Under the prior assumptions regarding the probability of success in both groups, and regarding the correlation within a subject, I used some theory of probability to calculate the probability for each of the following events (for each group):
Using these probabilities, I have simulated data (using the RAND TABLE function). I did this 1000 times, and for each dataset, I ran a model to obtain a P-value, and then the power (for a given sample size) was the number of significant P-values out of 1000.

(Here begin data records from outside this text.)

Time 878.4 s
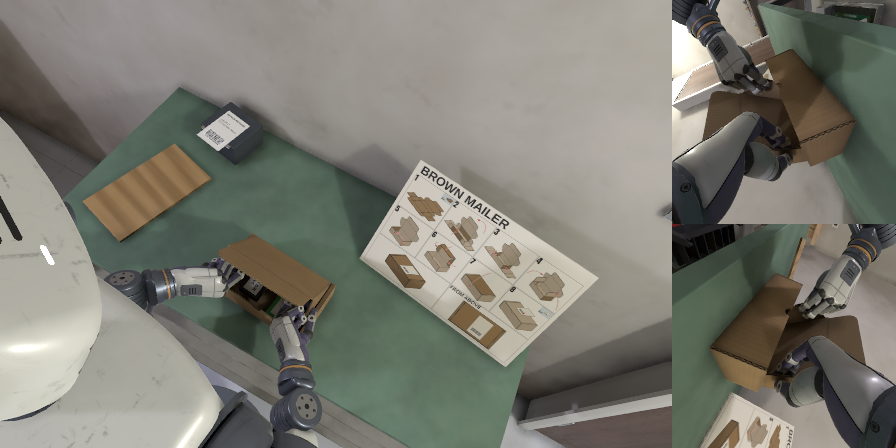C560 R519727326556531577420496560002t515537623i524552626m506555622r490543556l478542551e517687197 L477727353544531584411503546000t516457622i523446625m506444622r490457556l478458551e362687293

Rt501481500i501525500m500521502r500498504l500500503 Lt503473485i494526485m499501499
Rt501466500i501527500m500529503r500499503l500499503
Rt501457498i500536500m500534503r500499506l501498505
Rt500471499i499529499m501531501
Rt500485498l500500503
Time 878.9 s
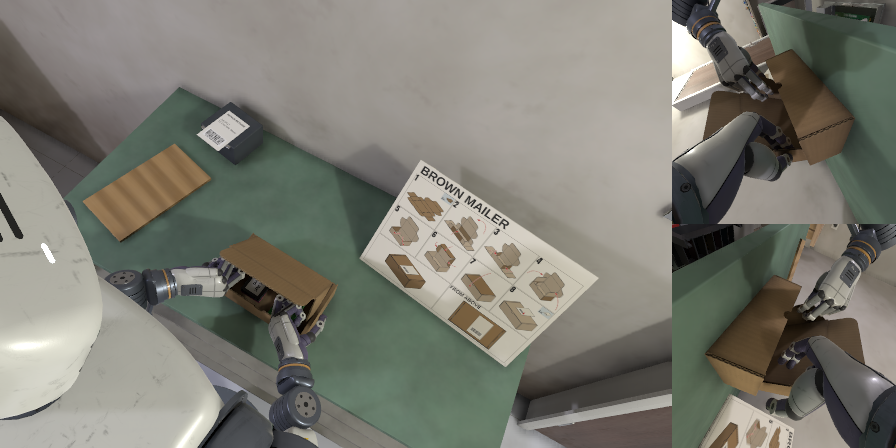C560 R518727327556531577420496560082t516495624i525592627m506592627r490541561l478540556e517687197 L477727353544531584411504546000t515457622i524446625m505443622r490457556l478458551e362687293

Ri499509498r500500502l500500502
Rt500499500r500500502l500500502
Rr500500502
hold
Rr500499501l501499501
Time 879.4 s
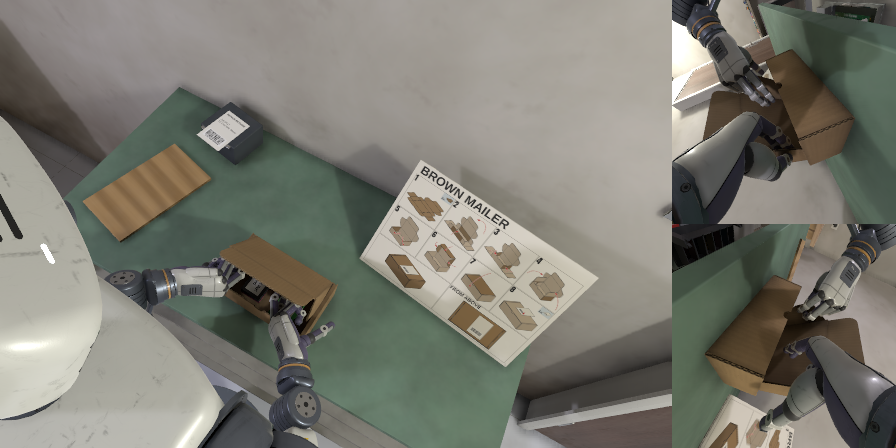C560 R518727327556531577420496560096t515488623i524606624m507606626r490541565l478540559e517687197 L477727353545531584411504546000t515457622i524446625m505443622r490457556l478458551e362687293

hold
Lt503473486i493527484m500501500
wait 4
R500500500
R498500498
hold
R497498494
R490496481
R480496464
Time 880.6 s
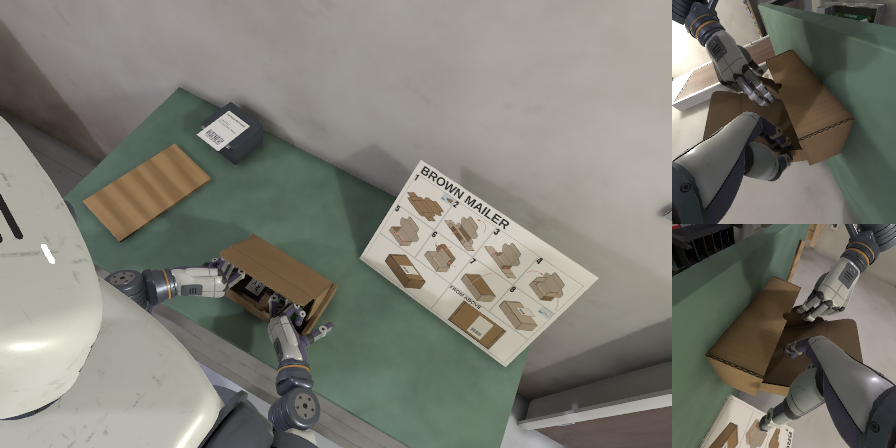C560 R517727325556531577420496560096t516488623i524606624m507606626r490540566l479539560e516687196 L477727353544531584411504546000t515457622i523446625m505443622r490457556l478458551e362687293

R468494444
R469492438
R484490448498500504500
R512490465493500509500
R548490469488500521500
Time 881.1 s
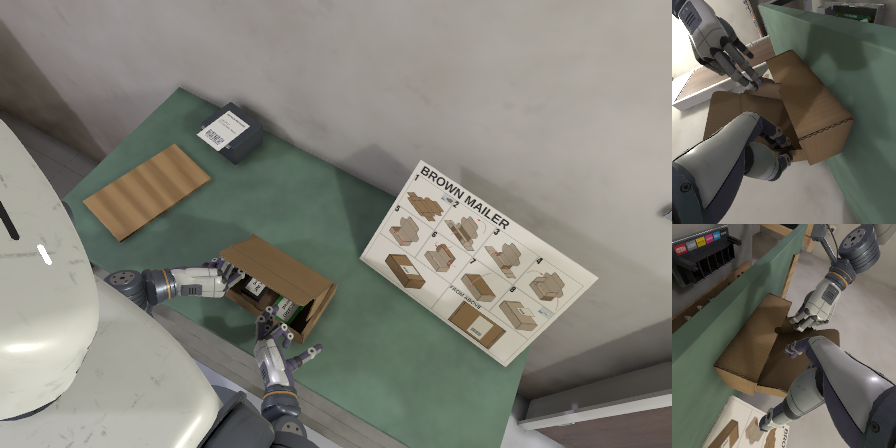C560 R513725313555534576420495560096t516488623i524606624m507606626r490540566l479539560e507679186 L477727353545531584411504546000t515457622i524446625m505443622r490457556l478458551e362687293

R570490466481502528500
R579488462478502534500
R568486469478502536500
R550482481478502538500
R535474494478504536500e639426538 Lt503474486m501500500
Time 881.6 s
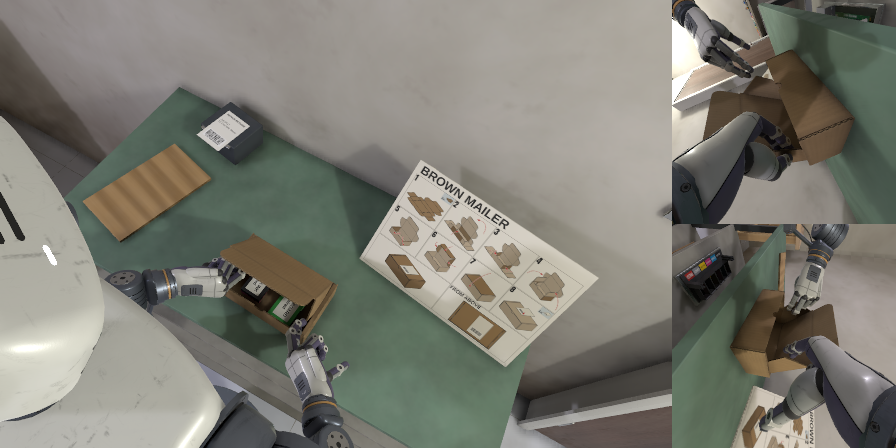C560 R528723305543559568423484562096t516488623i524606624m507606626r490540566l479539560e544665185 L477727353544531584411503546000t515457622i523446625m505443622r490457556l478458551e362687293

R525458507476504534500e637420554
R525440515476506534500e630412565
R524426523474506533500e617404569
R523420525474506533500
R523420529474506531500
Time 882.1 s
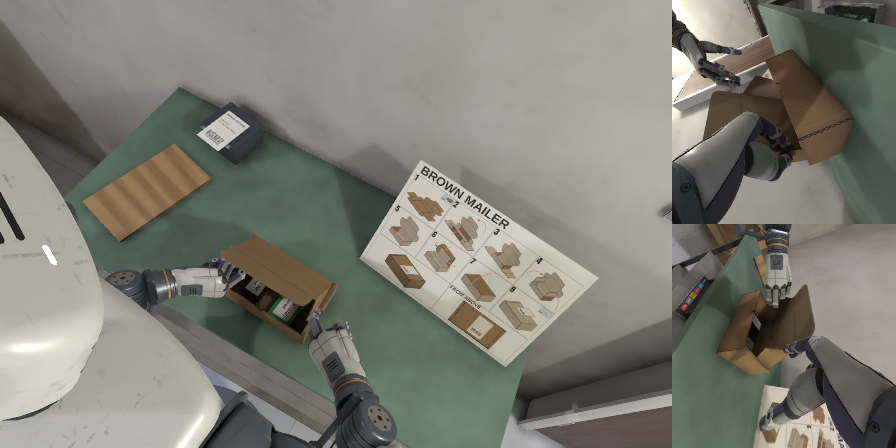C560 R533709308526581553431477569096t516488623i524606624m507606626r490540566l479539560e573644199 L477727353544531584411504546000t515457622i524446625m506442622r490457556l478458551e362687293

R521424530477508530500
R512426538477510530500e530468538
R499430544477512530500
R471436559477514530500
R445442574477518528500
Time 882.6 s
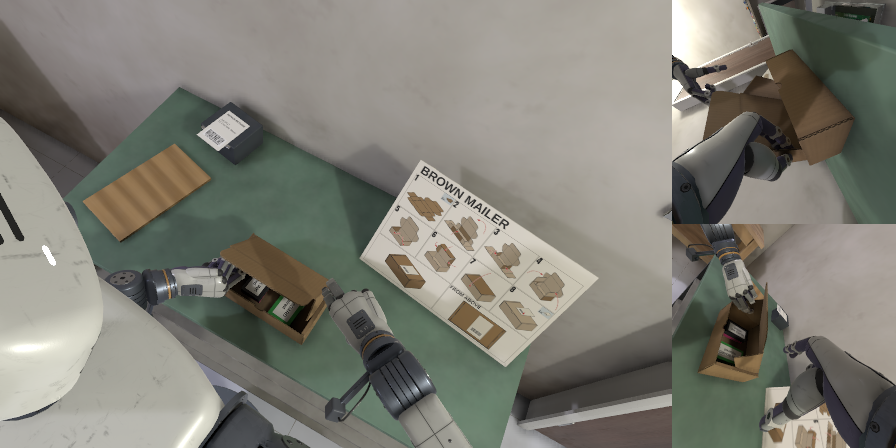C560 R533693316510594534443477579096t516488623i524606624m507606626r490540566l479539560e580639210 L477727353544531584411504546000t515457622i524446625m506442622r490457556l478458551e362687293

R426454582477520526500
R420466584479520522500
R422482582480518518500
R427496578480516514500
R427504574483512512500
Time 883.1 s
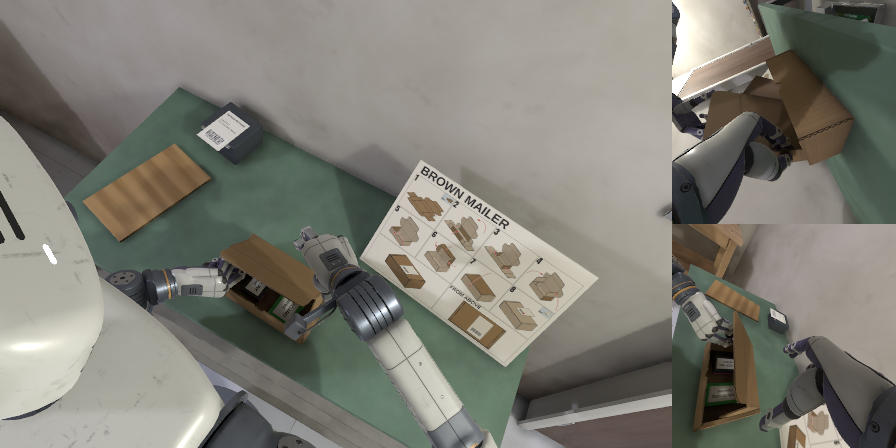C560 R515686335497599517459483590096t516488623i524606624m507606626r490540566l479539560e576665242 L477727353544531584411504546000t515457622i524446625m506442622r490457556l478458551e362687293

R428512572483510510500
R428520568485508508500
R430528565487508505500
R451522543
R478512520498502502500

And now for my question. I tried to model using both GLIMMIX and GENMOD. While GLIMMIX performed reasonably (only a few single models did not converge), using GENMOD a relatively large number of modle did not converge (still the majority did). What I wanted to know, is why this has happened.
part of my code are below:
%let pt = 0.7, 0.75, 0.8; %let pc = 0.2, 0.3, 0.4; %let corr = 0.2, 0.3, 0.4; %let n = 20, 25; %let NumSamples = 1000; data Sim;*(keep=SampleID i c x); call streaminit(4321); Do pt=&pt; Do pc=&pc; Do corr=&corr; Do N=&n; /*calculating probabilities*/ /*Simulate the data using RAND*/ output; end; end; end; end; end; end; end; run; proc glimmix data = Simulateddata ;* method=quad; by pt pc corr N SampleID; class ID Group Eye; model outcome(event='1') = Group / dist=binary solution; random Eye/residual type=unr subject=ID ; * r side was used so I can see that I actually got the correlation I wanted; lsmeans Group/ilink; ods output ParameterEstimates = GLMMs(where=(Group=2)); run;
So this worked more or less fine, while GEE did not converge in more than 100 cases out of 1000. Any idea why ? I have the book of Stroup on GLMM's, if the answer is there, can you please refer me to the point where it is explained ?
Thank you very much !
11-09-2015 03:14 PM
I can't tell if you are fitting the right model since you don't give the full simulation code. Don't know what group and ID are, based on your code. I assume the right model. You should note that when you use a 'residual' for binary or binomial data, you are getting quasi-likelihoods, not true likelihoods. It is difficult to interpret an R-side var-covar matrix with binary data, other than it is giving you desired inflation of the SEs of the fixed effect parameters (and adjustments for test statistics). But this is just background. GENMOD and GLIMMIX use different estimation methods, even for working correlation matrix models, such as the one you are using. The actual algorithm is different. So, one may converge more readily than the other for certain types of data sets and models.